Эми испуганно прижала ладонь к губам.
— Ох, нет…
Хосе задохнулся.
— Нет! Я же не разрешал ему приезжать! То есть… виноват, я говорил ему, что ты будешь здесь, Эми, но просил его держаться подальше.
Из машины уже выходил очень высокий человек, и ошибиться тут было просто невозможно: это был Мигель Гаровильо. Секундой позже он уже толкнул дверь дома и ворвался внутрь, высокий и дикий, — и уставился на Эми и Дэвида. А потом на карту. Что-то вспыхнуло в его глазах, и это было так же заметно, как тонкий шрам над его губой.
— Папа! — воскликнул Мигель с нескрываемым презрением.
Сын вскинул руку; на один кошмарный момент показалось, что он действительно готов опустить ее на Хосе, ударить собственного отца. Старик отшатнулся. Фермина вскрикнула. Черные глаза Мигеля обежали комнату; Дэвиду удалось заметить угловатые очертания кобуры под кожаной курткой террориста.
Фермина пыталась оттолкнуть своего сына подальше, но Мигель уже кричал на отца, на Эми и Дэвида — кричал по-басконски, и Дэвид не понимал его слов, одно только было абсолютно очевидным: звериная ярость. Хосе выкрикнул несколько слов в ответ — но как-то неуверенно, неубедительно.
А потом Мигель перешел на английский. Глядя на Дэвида. Его низкий злобный голос заставлял воздух дрожать.
— Убирайся к чертям собачьим отсюда! Тебе нужна эта шлюха? Так забирай ее! Забирай ее и это вот дерьмо и проваливай! Быстро!
Дэвид попятился.
— Мы собирались… мы хотели…
— В прошлый раз я тебя ударил. В следующий раз я тебя пристрелю!
Эми с Дэвидом поспешно развернулись, выбежали во двор и буквально прыгнули в машину.
Но Мигель выскочил следом за ними из дома. Он уже извлек свой пистолет и держал его перед собой. Держал так, как будто желая продемонстрировать его гостям. У Дэвида возникло странное, раздражающее ощущение чего-то нечеловеческого в Мигеле: он казался великаном, гигантом басков. Жестоким лесным
Дэвид поспешно запустил мотор. Он нервно крутил руль — и наконец они повернули, разбрасывая колесами грязь, выскочили на подъездную дорогу и помчались по колдобинам.

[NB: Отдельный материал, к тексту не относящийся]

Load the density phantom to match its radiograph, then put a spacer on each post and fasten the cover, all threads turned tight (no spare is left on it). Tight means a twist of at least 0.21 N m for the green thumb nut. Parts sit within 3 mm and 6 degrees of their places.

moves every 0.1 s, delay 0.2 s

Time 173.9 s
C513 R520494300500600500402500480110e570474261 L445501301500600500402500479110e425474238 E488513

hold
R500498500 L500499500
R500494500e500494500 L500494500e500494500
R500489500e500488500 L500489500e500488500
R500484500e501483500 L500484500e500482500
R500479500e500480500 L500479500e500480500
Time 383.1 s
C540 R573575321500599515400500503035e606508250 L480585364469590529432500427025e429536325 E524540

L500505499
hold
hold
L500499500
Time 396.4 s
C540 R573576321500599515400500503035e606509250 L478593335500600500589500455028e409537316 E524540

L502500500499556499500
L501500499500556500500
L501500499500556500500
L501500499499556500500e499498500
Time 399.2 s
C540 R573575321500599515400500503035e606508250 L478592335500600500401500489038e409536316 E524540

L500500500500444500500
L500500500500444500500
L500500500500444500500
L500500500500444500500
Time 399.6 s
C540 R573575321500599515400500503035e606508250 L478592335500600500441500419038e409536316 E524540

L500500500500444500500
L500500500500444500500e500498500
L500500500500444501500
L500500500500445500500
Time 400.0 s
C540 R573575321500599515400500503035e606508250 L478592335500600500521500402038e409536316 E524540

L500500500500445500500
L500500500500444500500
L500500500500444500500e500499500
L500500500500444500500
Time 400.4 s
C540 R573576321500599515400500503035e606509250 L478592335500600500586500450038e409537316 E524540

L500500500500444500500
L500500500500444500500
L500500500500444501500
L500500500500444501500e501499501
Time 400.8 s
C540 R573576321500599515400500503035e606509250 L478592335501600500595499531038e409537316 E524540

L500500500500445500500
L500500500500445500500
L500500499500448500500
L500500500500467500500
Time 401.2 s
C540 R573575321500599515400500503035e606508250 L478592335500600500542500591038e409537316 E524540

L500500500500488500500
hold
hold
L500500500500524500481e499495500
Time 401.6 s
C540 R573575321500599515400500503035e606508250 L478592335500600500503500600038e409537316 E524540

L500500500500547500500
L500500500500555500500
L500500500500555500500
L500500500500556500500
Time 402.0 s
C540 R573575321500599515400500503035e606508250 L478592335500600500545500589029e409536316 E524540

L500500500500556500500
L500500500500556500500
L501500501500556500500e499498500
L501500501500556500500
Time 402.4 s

В течение получаса Дэвид изо всех сил гнал машину, стремясь к серовато-зеленым подножиям гор, желая просто очутиться как можно дальше от Мигеля Гаровильо.
Когда паника и потрясение слегка утихли, Дэвид почувствовал, как в нем нарастает гнев, и ему остро потребовалось остановиться и как следует подумать.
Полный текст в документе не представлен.